Context Clustering

In this step we will build a decision tree for the context dependent models. Of course we already have a decision tree, but it is rather simple, of the kind "is it an A? no, then is it a B? no, then is it a D? yes, okay D". The tree we are going to build now will be of the kind: "is the left context a vowel? yes, then is the right context a consonant? no, okay B(A|E)".

You see, that we are talking about phoneme classes like "vowel" or "consonant".

Creating a Question Set

We have not yet defined what a vowel or consonant is. We have to do that now. Start a blank Janus and do:

[PhonesSet ps]                      read ../step2/phonesSet
[Tags tags]                         read ../step2/tags

ps add nonphone     +
vowel                A AEH AH AI AU E E2 EH ER2 EU I IE J O OE OEH OH U UE UEH UH 
consonant            B CH D F G H K L M N NG P R S SCH T TS V X Z 
sonorant             M N R L 
nonsonorant          B D F G H S 
labial               B M F 
nonlabial            D G H L N R S 
stop                 B D G M N 
nonstop              F H L R S 
liquid               L R 
nonliquid            B D F G H M N S
ps:phones add @

ps write phonesSet

You have just augmented the PhonesSet object by 11 new phone sets. Now we can easily find out what vowel will mean from now on, the object ps:vowel contains all vowels.

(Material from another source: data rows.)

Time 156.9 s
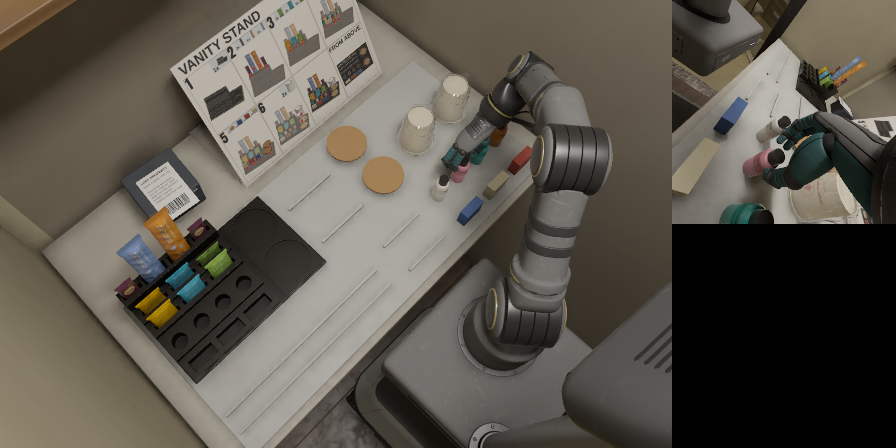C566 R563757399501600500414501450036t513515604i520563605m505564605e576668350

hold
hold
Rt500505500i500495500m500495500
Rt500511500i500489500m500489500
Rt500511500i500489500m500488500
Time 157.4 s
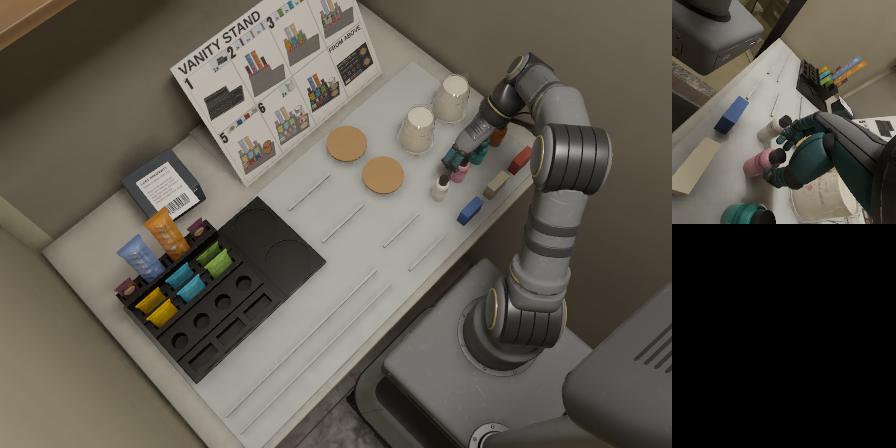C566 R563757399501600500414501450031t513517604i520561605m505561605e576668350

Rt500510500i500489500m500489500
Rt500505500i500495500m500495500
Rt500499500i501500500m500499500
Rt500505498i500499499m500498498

In the above lines, we've also taken the chance and have added the pad phone such that we don't have to do that every time after we load a PhonesSet from file.

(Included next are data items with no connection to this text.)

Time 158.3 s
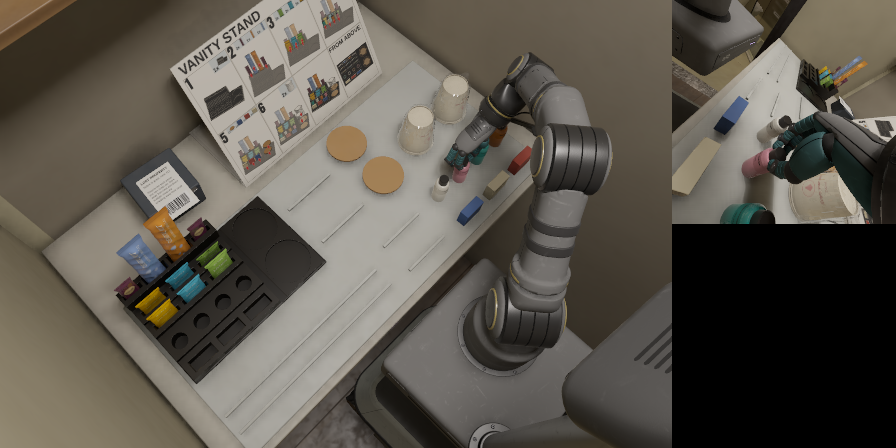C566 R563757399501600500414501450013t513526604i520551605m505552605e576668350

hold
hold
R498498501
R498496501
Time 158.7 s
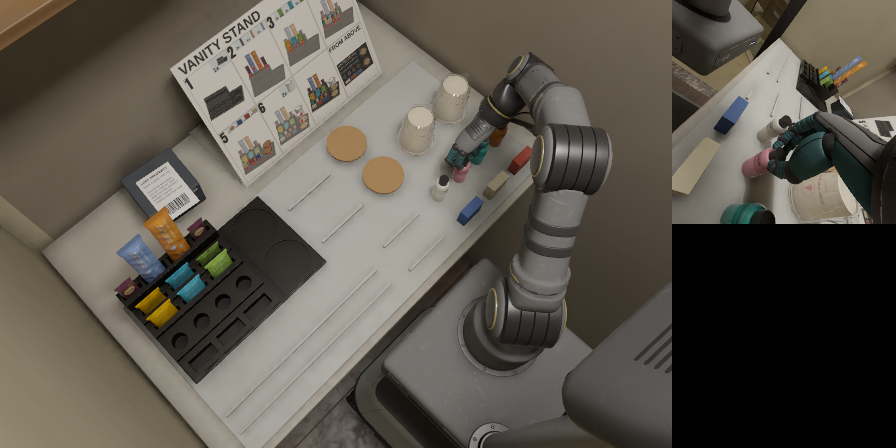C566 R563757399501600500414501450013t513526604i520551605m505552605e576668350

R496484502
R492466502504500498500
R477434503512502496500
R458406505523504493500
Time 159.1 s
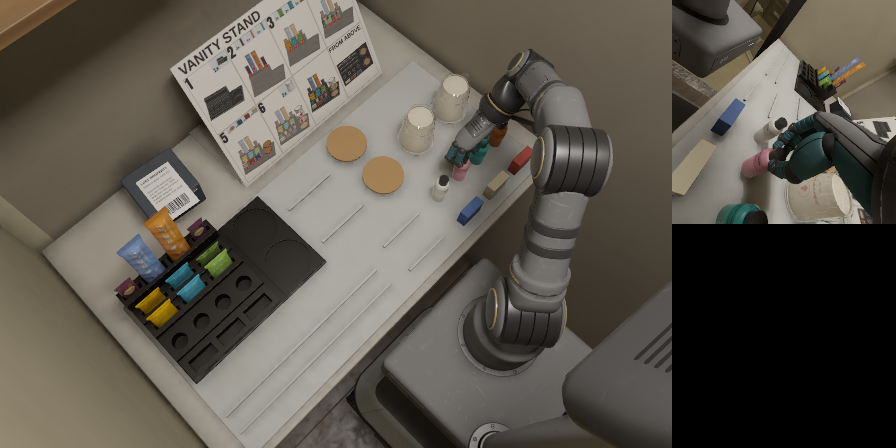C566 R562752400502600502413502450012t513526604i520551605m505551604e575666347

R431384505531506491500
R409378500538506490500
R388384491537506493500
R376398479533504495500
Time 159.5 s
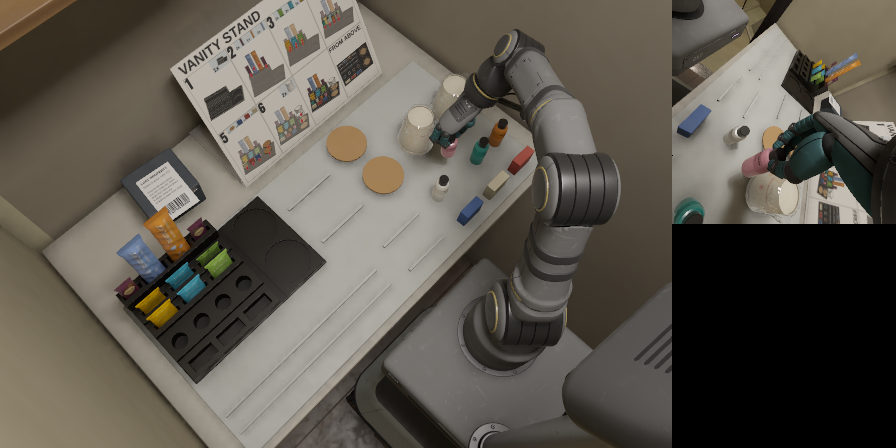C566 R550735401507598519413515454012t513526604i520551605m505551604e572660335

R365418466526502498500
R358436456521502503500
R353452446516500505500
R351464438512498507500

You've see context questions before, in the initCI script. All the questions there started with "0=", which means they were asking questions about the central (or only) phone of a context. Now we want to cluster contexts dependent on the neighboring phones, os we'll need questions that start with "-1=" (left neightbor) or "+1=" (right neighbor). For this we have to build ourselves a QuestionSet object. Why didn't we need one so far, although we were obviously working with questions before. That's because the Tree object that uses question has an internal QuestionSet object, that it creates and fills automatically. Now we have developed new questions, that don't occur anywhere else, and we want to limit the usage of decistion tree questions to the phone sets we've just defined. So here we go:

QuestionSet qs ps:PHONES ps tags

qs add "0=WB"
qs add "0=WB +1=WB"
qs add "0=WB -1=WB"
qs add "0=WB -1=WB +1=WB"

foreach p [ps:] {
  qs add "+1=\$p" ; qs add "+1=\$p +1=WB"
  qs add "-1=\$p" ; qs add "-1=\$p -1=WB"
}
qs write questionSet

So we have now produced a question set that contains questions about the right or the left neighbor belonging to one of the previously defined sets, and the same questions with additionaly asking for the word boundary flag on either side. Also we have added questions about the word boundary flag alone. The question "0=WB" means "is the current phone a word-boundary phone?", and "0=WB +1=WB" means "are both, the current phone and its right neighbor word boundary phones?"

Running the Clustering Algorithm

The complete algorithm can be found in the script thread.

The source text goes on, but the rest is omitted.